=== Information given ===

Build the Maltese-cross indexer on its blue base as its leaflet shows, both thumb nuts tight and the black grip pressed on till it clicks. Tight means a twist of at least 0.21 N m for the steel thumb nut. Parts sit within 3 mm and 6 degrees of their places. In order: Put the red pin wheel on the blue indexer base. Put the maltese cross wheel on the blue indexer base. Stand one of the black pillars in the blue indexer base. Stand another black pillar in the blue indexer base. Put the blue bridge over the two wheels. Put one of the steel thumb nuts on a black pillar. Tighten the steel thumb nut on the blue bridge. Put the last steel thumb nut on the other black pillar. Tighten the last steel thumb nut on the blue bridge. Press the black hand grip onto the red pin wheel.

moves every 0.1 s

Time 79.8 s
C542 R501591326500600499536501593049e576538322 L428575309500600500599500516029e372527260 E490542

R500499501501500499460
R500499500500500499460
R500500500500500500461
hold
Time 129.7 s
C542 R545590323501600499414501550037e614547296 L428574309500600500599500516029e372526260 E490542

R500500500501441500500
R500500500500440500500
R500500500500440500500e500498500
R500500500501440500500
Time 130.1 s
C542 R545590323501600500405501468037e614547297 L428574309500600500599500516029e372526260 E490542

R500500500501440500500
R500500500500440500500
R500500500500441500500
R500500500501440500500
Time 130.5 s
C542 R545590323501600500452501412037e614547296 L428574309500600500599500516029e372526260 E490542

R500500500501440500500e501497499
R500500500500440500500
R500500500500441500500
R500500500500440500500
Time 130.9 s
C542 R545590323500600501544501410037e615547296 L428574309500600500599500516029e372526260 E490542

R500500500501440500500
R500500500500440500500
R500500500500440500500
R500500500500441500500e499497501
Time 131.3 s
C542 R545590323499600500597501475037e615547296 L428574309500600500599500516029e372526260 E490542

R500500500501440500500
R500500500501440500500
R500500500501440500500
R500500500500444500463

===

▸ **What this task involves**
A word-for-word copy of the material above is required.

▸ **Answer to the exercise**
Build the Maltese-cross indexer on its blue base as its leaflet shows, both thumb nuts tight and the black grip pressed on till it clicks. Tight means a twist of at least 0.21 N m for the steel thumb nut. Parts sit within 3 mm and 6 degrees of their places. In order: Put the red pin wheel on the blue indexer base. Put the maltese cross wheel on the blue indexer base. Stand one of the black pillars in the blue indexer base. Stand another black pillar in the blue indexer base. Put the blue bridge over the two wheels. Put one of the steel thumb nuts on a black pillar. Tighten the steel thumb nut on the blue bridge. Put the last steel thumb nut on the other black pillar. Tighten the last steel thumb nut on the blue bridge. Press the black hand grip onto the red pin wheel.

moves every 0.1 s

Time 79.8 s
C542 R501591326500600499536501593049e576538322 L428575309500600500599500516029e372527260 E490542

R500499501501500499460
R500499500500500499460
R500500500500500500461
hold
Time 129.7 s
C542 R545590323501600499414501550037e614547296 L428574309500600500599500516029e372526260 E490542

R500500500501441500500
R500500500500440500500
R500500500500440500500e500498500
R500500500501440500500
Time 130.1 s
C542 R545590323501600500405501468037e614547297 L428574309500600500599500516029e372526260 E490542

R500500500501440500500
R500500500500440500500
R500500500500441500500
R500500500501440500500
Time 130.5 s
C542 R545590323501600500452501412037e614547296 L428574309500600500599500516029e372526260 E490542

R500500500501440500500e501497499
R500500500500440500500
R500500500500441500500
R500500500500440500500
Time 130.9 s
C542 R545590323500600501544501410037e615547296 L428574309500600500599500516029e372526260 E490542

R500500500501440500500
R500500500500440500500
R500500500500440500500
R500500500500441500500e499497501
Time 131.3 s
C542 R545590323499600500597501475037e615547296 L428574309500600500599500516029e372526260 E490542

R500500500501440500500
R500500500501440500500
R500500500501440500500
R500500500500444500463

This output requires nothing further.